A thorough grounding in the key statistical concepts

But beyond being relevant, Prof Spiegelhalter’s book is a usefully thorough introduction to Statistics for the layperson or new analyst. Step by step, with the help of examples, he explains the key concepts that underpin most mainstream statistical practice.

Aside from more challenging chapters (9 & 10) on the topics including Confidence Intervals, Central Limit Theoreum, Hypothesis Testing & P-Values – this text is very accessible if read in order. David’s experience as an educator shows through as he builds principle on principle to help us understand concepts. Even including introducing a fresh perspective to inference with the best introduction to Bayesian Statistics that I’ve read.

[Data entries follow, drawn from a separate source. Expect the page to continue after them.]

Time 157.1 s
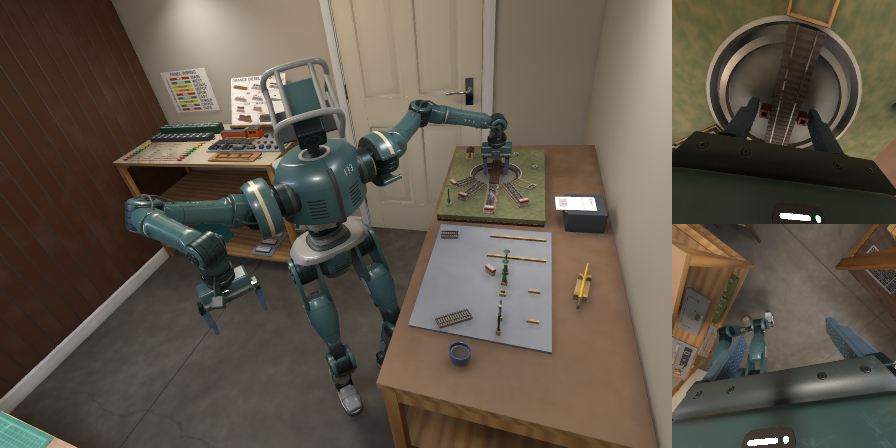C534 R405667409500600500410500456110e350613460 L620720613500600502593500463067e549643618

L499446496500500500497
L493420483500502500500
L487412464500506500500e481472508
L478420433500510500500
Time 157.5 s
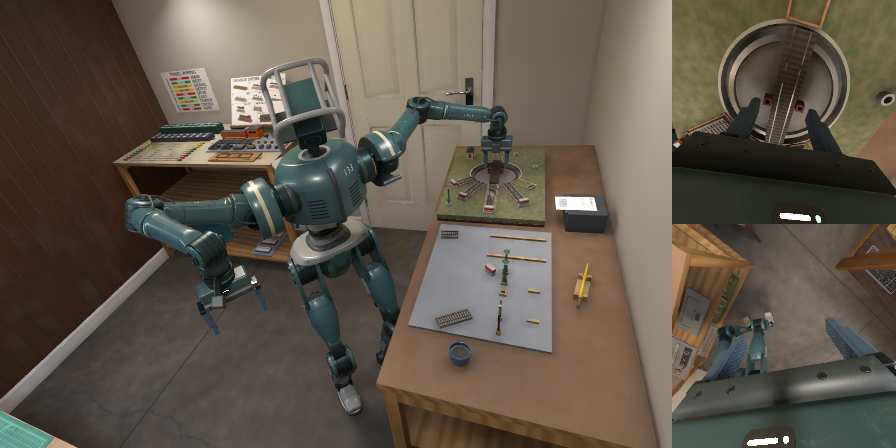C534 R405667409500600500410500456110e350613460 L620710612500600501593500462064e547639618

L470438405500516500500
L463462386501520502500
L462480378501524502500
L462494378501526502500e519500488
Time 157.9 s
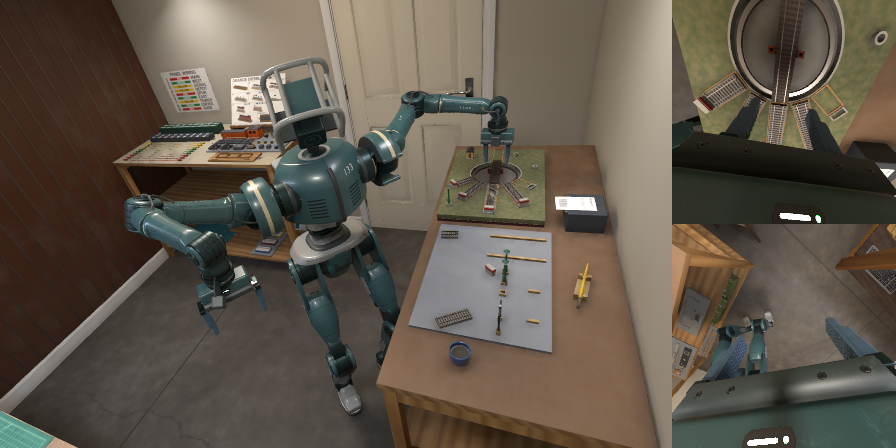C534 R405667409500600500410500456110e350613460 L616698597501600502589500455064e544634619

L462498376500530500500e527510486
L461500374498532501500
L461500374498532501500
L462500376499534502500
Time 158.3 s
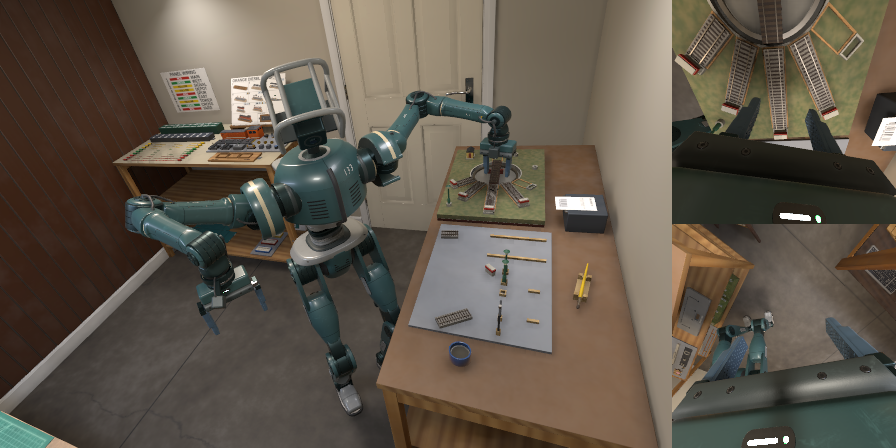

The statistical concepts that you can learn from this book include:

  1. Proportions, Relative Risk, Expected Frequency & need for Data Viz
  2. Distributions, Summary Statistics, Data Transformations & Factors
  3. Inductive Inference, Biases, Sampling, Normal distribution
  4. Correlation vs Causation, RCTs, adjusting for background factors
  5. Regression Models, Coefficients, regression to the mean
  6. Algorithms, over-fitting, black boxes & AI models
  7. Uncertainty intervals, Bootstrapping, sample statistics
  8. Probability Theory, chance, predictability & uncertainty
  9. Confidence intervals, Central Limit Theorem, Margins of Error
  10. Null hypotheses, P-value, hypothesis testing, Neyman-Pearson theory
  11. Bayesian methods, prior & posterior odds, likelihood ratio, Factors
  12. Poor statistical practice (questionable interpretation & deception)
  13. How producers, communicators & audiences can do better

A call to all data & analytics leaders to think more methodically

Prof Spiegelhalter concludes his book with another theme that pervades each chapter. A call on all of us to think more critically about both the statistics we read & those we produce. I advise anyone reading this book to make a copy of the 10 rules for better practice in the concluding chapter. A great summary & aide-memoire for leaders to remember day-to-day.

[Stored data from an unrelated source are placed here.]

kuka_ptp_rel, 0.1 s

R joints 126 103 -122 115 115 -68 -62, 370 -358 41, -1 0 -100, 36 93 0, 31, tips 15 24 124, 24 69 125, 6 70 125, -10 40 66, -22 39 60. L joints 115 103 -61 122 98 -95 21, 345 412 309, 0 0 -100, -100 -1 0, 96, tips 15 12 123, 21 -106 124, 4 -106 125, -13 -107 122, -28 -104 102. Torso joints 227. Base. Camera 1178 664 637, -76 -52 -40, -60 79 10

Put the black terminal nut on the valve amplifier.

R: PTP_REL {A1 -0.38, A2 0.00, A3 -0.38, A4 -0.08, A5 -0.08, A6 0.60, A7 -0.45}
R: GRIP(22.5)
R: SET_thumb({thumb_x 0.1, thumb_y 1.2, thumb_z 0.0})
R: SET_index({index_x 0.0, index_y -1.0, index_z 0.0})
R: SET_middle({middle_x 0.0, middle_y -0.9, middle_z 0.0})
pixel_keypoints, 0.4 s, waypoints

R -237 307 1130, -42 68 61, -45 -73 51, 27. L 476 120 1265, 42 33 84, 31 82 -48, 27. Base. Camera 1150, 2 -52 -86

This echoes David’s early recommending of the PPDAC cycle. I’ve lamented previously the lack of using appropriate methodologies in too much data science practice. the same charge could be levelled at most analytics teams. What is needed is not just an agile working methodology for project management, but more methodical analytical thinking.

I agree with his recommendation to use the PPDAC cycle, which is:

  • P = Problem (get really clear on the question you need to answer
  • P = Plan (what measure? how to collect? analysis design?)
  • D = Data (collection, permission, cleaning, prep/transform)
  • A = Analysis (EDA, Data Viz, hypothesis generation & testing)
  • C = Conclusion (interpretation, next steps, communication/Data Viz)

Don’t miss out on this great statistics companion

As I mentioned earlier, I think that the genius of this book is how it operates both as an introductory text & a challenge to practitioners. That’s one reason why I heartily recommend data & analytics leaders buy a copy of this handy-sized paperback. Then, when we go back to public meetings, it is a useful guide to keep with you both as an aide-memoire & to lend to your peers in a business to help improve their statistical literacy.

It’s also always a pleasure to see when experts appreciate one another’s work & I was pleased to see both the praise for Tim Harford’s work (author of the next book I’m reading) and Alberto Cairo. I’ve reviewed Alberto’s “How Charts Lie” and it is an ideal companion to carry with you. Then you can help others improve their graphically too & with the twin weapons of statistics & data viz battle fake news wherever you go.

Enjoy your statistical thinking journey!